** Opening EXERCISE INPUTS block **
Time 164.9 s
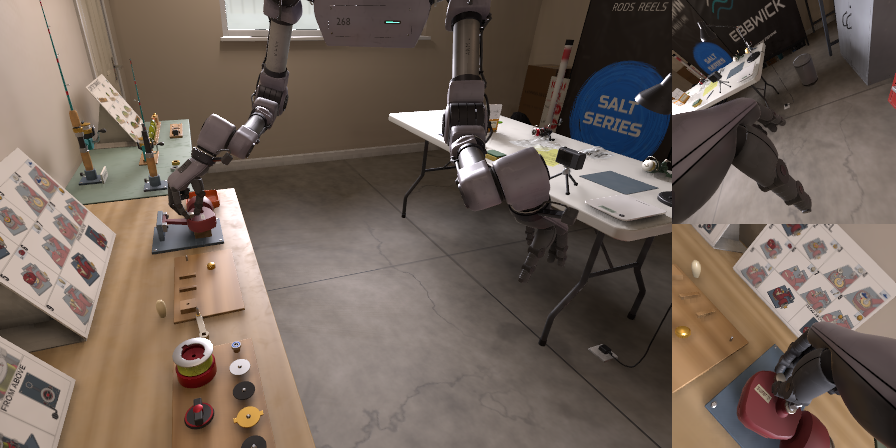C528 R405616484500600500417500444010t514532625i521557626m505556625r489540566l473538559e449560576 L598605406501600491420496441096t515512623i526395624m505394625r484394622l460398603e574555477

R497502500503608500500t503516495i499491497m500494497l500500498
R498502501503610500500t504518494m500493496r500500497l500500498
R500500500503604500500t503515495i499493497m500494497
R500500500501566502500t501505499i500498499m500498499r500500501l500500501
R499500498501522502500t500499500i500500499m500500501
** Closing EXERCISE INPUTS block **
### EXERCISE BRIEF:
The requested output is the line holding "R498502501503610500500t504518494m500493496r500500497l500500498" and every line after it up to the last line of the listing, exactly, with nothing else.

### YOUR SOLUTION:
R498502501503610500500t504518494m500493496r500500497l500500498
R500500500503604500500t503515495i499493497m500494497
R500500500501566502500t501505499i500498499m500498499r500500501l500500501
R499500498501522502500t500499500i500500499m500500501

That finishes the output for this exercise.